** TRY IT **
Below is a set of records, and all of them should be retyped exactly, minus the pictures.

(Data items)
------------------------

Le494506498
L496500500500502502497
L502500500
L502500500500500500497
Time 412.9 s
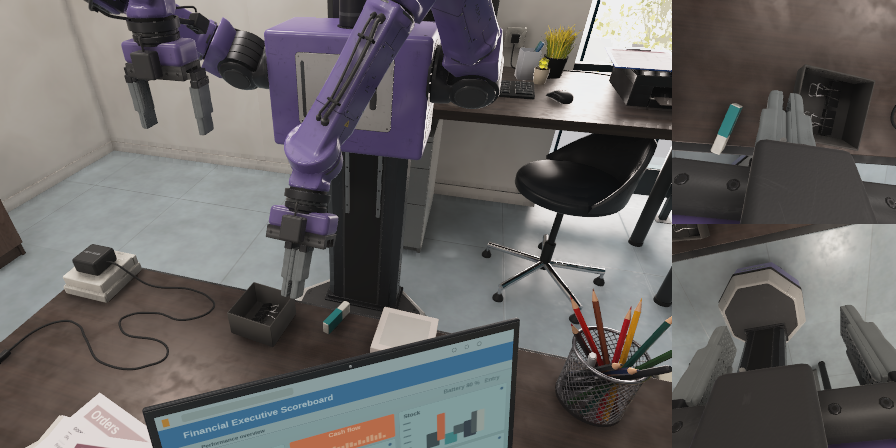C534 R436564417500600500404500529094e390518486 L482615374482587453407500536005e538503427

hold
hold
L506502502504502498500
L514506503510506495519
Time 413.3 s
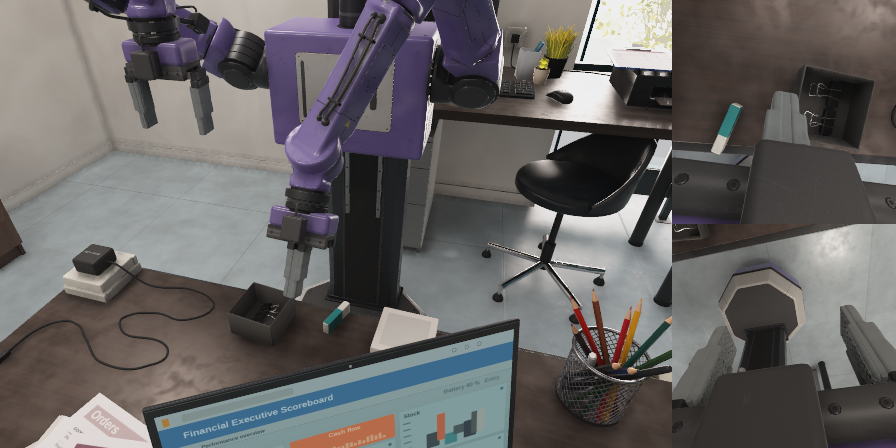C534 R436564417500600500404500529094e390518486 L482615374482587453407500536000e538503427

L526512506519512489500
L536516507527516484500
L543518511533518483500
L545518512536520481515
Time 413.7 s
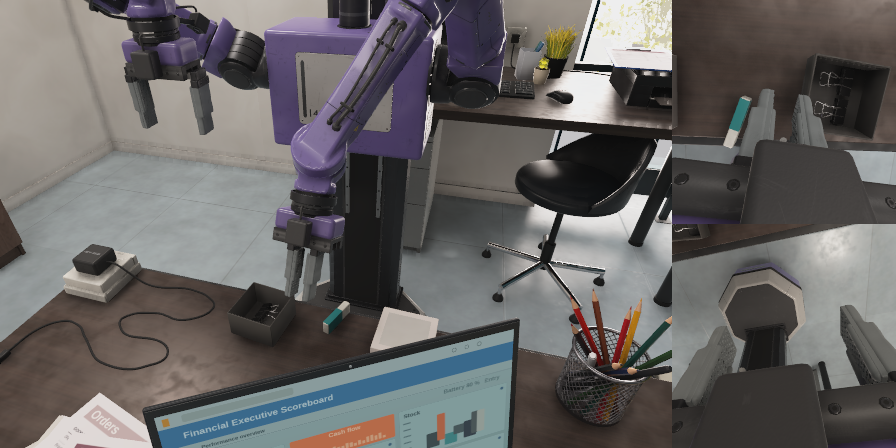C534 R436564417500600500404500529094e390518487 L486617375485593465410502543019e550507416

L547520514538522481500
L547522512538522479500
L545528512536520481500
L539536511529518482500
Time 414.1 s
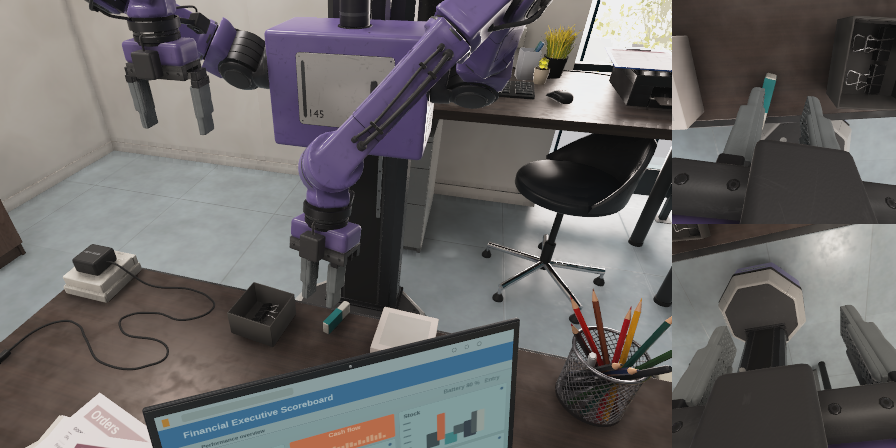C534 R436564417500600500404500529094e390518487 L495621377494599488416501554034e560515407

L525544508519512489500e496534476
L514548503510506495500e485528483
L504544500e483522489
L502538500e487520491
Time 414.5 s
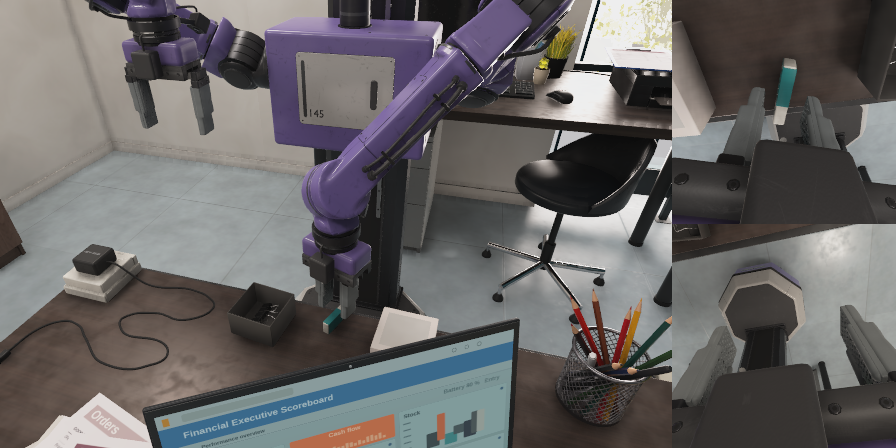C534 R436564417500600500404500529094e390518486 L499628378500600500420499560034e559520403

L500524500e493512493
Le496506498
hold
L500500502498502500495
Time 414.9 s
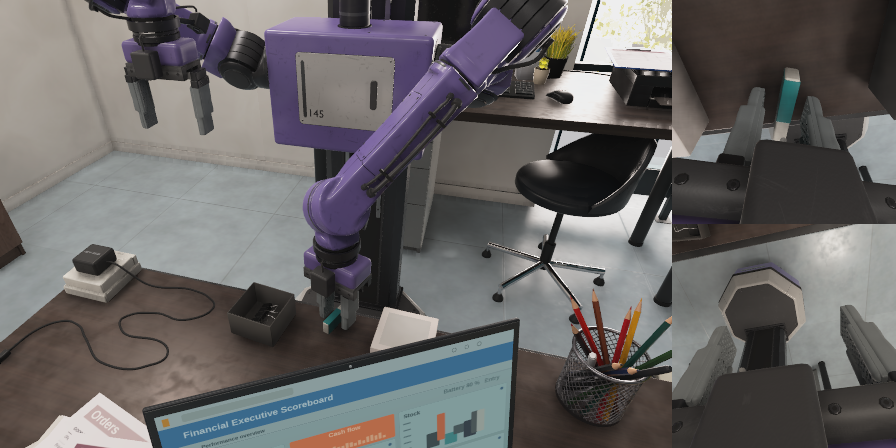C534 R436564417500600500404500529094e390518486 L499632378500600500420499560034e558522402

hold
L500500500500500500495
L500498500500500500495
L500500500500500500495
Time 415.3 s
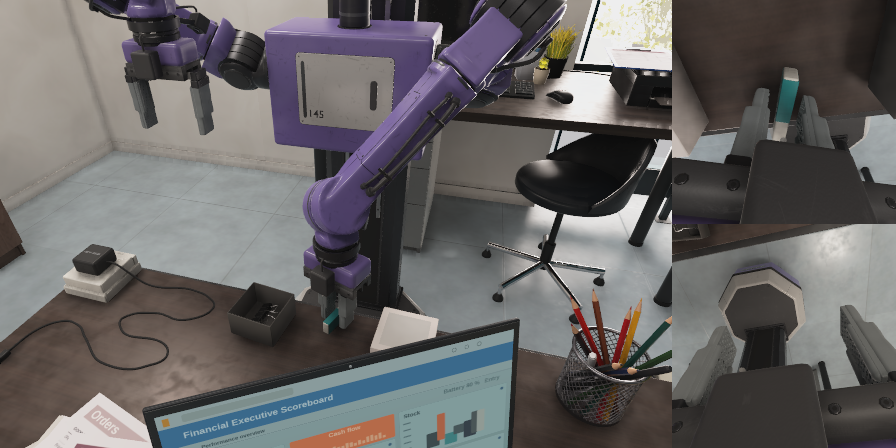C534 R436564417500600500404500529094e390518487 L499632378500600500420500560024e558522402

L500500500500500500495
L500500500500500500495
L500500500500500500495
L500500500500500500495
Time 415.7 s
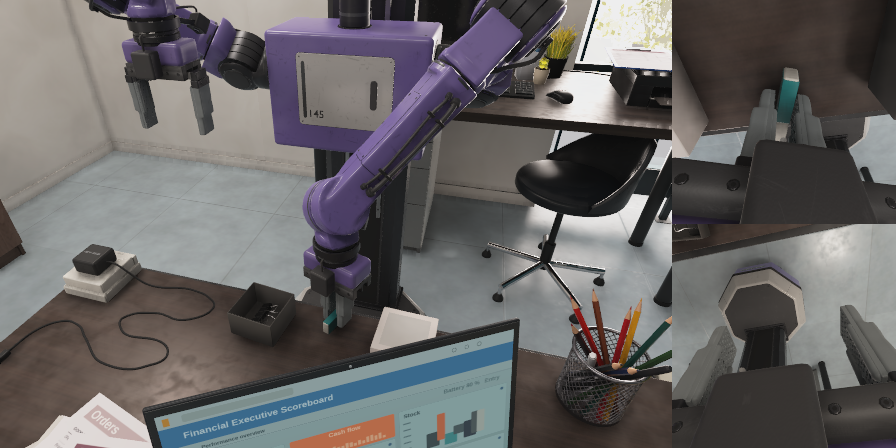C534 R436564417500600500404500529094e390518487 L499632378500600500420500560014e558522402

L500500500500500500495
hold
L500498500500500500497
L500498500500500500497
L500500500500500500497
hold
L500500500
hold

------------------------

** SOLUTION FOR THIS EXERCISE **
Le494506498
L496500500500502502497
L502500500
L502500500500500500497
Time 412.9 s
C534 R436564417500600500404500529094e390518486 L482615374482587453407500536005e538503427

hold
hold
L506502502504502498500
L514506503510506495519
Time 413.3 s
C534 R436564417500600500404500529094e390518486 L482615374482587453407500536000e538503427

L526512506519512489500
L536516507527516484500
L543518511533518483500
L545518512536520481515
Time 413.7 s
C534 R436564417500600500404500529094e390518487 L486617375485593465410502543019e550507416

L547520514538522481500
L547522512538522479500
L545528512536520481500
L539536511529518482500
Time 414.1 s
C534 R436564417500600500404500529094e390518487 L495621377494599488416501554034e560515407

L525544508519512489500e496534476
L514548503510506495500e485528483
L504544500e483522489
L502538500e487520491
Time 414.5 s
C534 R436564417500600500404500529094e390518486 L499628378500600500420499560034e559520403

L500524500e493512493
Le496506498
hold
L500500502498502500495
Time 414.9 s
C534 R436564417500600500404500529094e390518486 L499632378500600500420499560034e558522402

hold
L500500500500500500495
L500498500500500500495
L500500500500500500495
Time 415.3 s
C534 R436564417500600500404500529094e390518487 L499632378500600500420500560024e558522402

L500500500500500500495
L500500500500500500495
L500500500500500500495
L500500500500500500495
Time 415.7 s
C534 R436564417500600500404500529094e390518487 L499632378500600500420500560014e558522402

L500500500500500500495
hold
L500498500500500500497
L500498500500500500497
L500500500500500500497
hold
L500500500
hold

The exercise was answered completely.